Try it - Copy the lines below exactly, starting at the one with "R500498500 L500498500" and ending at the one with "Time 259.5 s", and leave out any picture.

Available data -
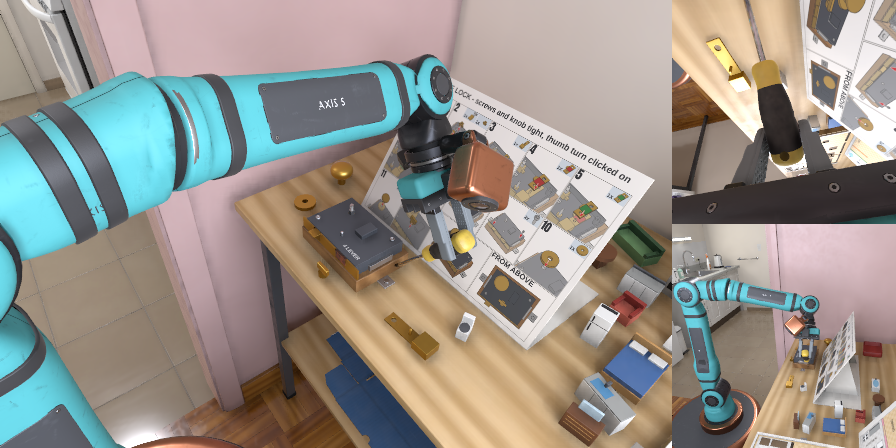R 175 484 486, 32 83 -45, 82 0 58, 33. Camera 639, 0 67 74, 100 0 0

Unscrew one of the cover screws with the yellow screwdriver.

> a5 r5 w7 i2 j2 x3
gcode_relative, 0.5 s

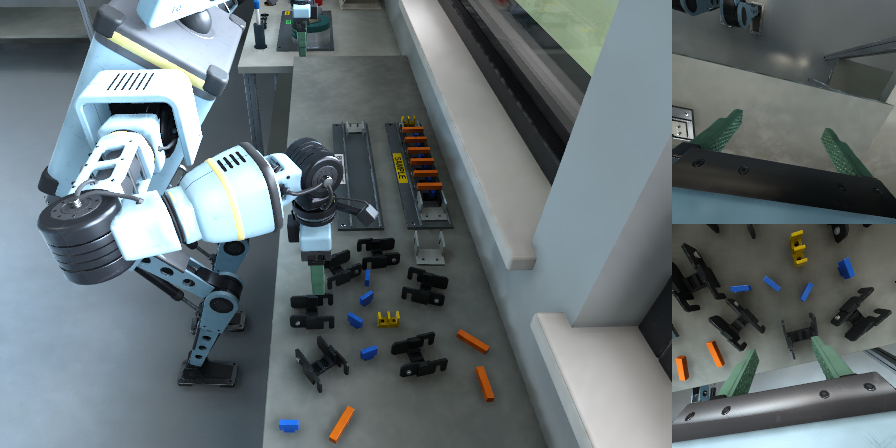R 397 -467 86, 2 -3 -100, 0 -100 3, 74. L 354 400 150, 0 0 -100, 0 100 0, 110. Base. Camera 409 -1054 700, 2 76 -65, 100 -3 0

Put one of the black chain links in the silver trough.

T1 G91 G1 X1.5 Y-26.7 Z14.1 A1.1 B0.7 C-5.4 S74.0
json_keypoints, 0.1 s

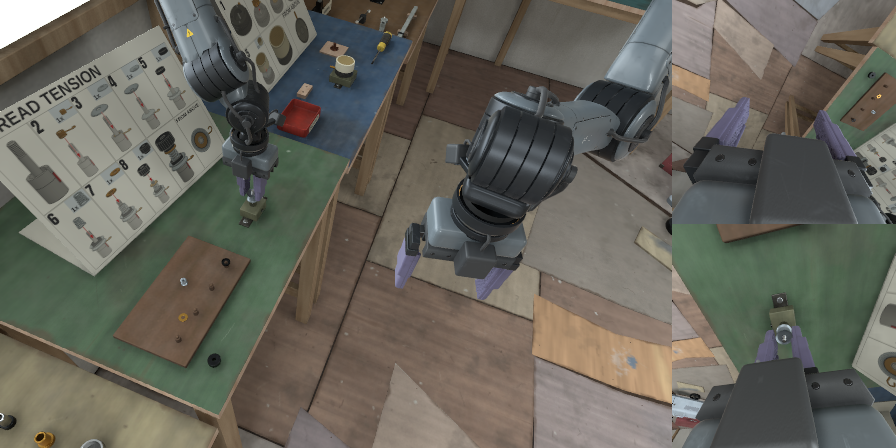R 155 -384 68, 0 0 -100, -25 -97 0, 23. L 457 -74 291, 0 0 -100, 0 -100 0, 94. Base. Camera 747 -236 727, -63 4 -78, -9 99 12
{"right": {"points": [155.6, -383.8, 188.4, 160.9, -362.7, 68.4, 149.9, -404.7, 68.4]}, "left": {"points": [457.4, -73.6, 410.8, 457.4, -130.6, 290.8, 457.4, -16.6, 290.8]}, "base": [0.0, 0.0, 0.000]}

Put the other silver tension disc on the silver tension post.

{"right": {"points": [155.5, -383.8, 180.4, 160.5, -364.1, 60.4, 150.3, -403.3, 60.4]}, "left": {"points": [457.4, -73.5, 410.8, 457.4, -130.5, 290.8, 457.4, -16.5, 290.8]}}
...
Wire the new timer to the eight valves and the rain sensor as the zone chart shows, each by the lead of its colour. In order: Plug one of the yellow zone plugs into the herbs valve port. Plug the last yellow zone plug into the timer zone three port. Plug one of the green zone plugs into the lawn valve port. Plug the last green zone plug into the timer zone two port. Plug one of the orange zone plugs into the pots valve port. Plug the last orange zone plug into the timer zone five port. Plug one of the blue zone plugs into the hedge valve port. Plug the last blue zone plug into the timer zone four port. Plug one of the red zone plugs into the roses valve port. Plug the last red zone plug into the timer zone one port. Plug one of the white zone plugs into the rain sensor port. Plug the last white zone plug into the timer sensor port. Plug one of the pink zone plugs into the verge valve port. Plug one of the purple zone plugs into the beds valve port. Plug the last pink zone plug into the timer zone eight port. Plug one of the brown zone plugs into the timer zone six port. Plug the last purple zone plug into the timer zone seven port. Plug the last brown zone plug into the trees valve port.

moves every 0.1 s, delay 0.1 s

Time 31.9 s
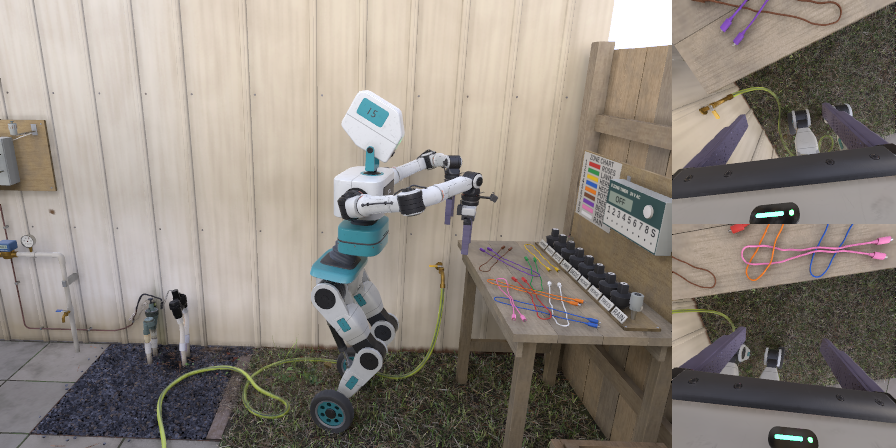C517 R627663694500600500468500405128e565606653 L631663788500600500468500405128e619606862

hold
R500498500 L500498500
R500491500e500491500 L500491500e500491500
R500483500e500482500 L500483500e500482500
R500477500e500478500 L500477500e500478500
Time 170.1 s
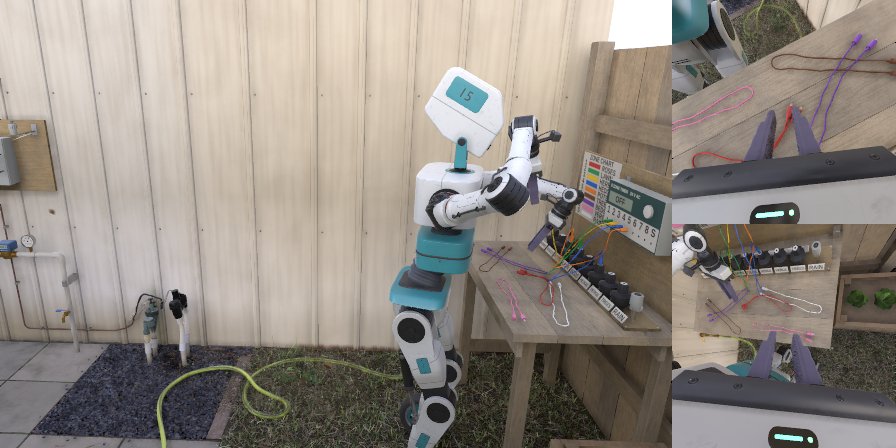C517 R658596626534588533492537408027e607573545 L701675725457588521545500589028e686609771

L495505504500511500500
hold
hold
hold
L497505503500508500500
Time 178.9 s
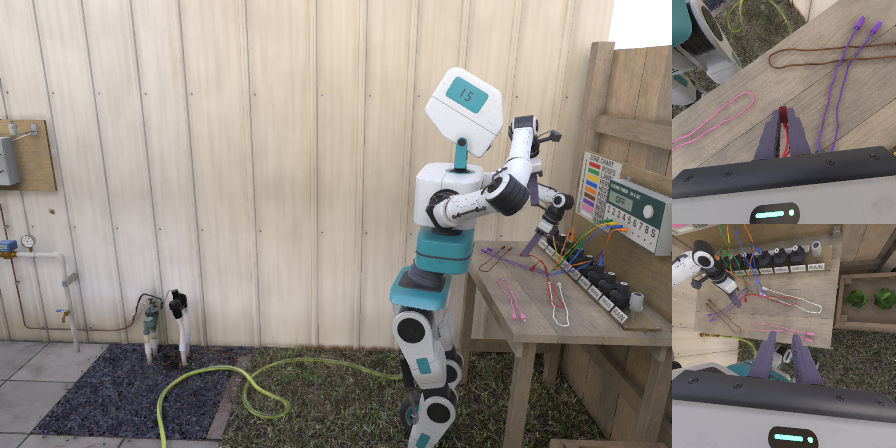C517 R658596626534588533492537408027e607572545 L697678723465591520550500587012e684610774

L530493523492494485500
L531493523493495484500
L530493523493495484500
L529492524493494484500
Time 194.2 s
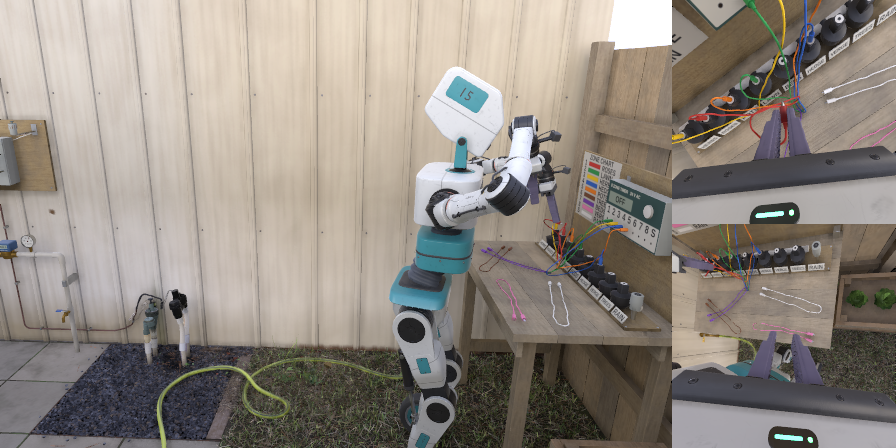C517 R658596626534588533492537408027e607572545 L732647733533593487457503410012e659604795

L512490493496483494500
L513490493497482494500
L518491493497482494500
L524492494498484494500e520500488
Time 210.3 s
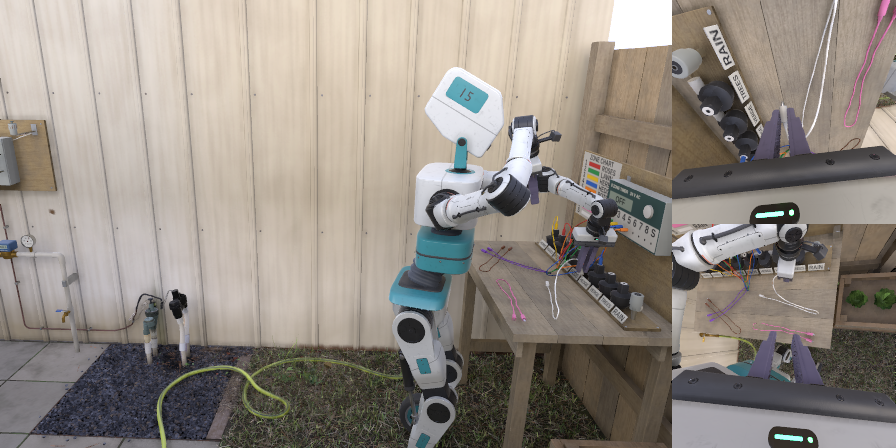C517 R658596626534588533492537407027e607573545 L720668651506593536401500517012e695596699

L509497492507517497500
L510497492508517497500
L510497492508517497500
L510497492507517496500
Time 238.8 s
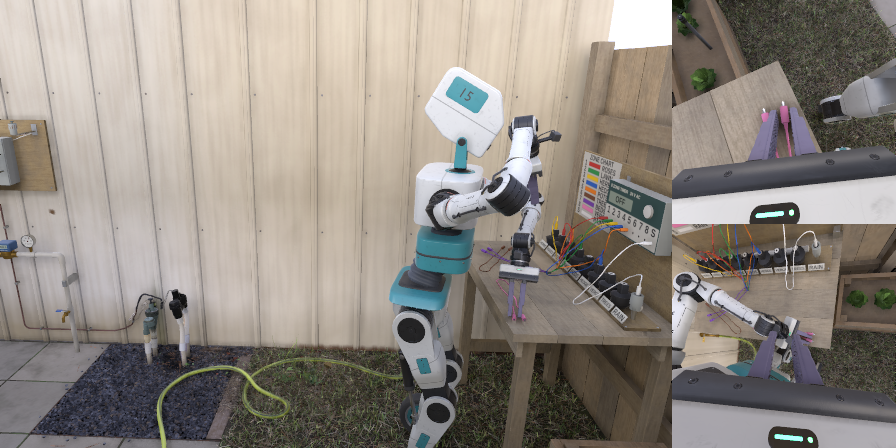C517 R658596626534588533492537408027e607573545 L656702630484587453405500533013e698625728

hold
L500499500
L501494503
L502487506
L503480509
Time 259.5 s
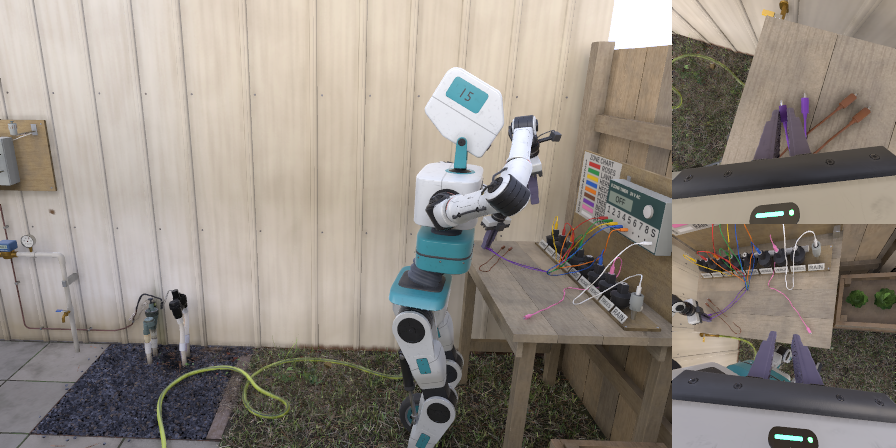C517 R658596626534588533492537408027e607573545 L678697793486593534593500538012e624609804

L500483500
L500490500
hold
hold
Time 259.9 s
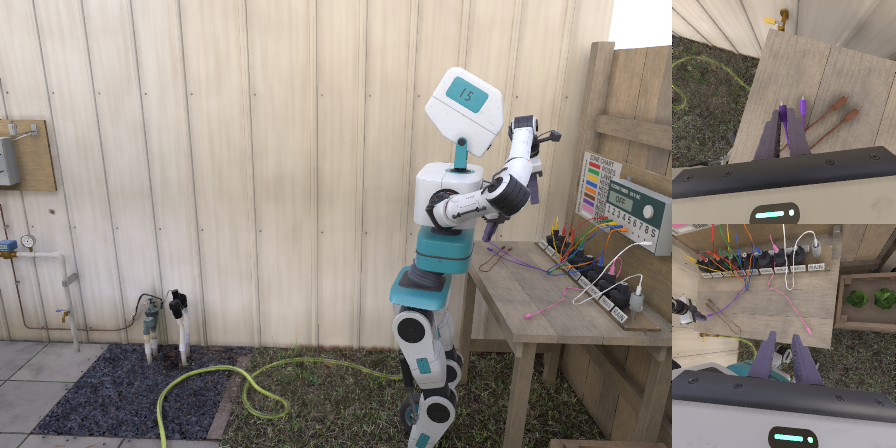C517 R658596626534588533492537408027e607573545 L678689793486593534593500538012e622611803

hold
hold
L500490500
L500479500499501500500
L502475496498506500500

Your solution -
R500498500 L500498500
R500491500e500491500 L500491500e500491500
R500483500e500482500 L500483500e500482500
R500477500e500478500 L500477500e500478500
Time 170.1 s
C517 R658596626534588533492537408027e607573545 L701675725457588521545500589028e686609771

L495505504500511500500
hold
hold
hold
L497505503500508500500
Time 178.9 s
C517 R658596626534588533492537408027e607572545 L697678723465591520550500587012e684610774

L530493523492494485500
L531493523493495484500
L530493523493495484500
L529492524493494484500
Time 194.2 s
C517 R658596626534588533492537408027e607572545 L732647733533593487457503410012e659604795

L512490493496483494500
L513490493497482494500
L518491493497482494500
L524492494498484494500e520500488
Time 210.3 s
C517 R658596626534588533492537407027e607573545 L720668651506593536401500517012e695596699

L509497492507517497500
L510497492508517497500
L510497492508517497500
L510497492507517496500
Time 238.8 s
C517 R658596626534588533492537408027e607573545 L656702630484587453405500533013e698625728

hold
L500499500
L501494503
L502487506
L503480509
Time 259.5 s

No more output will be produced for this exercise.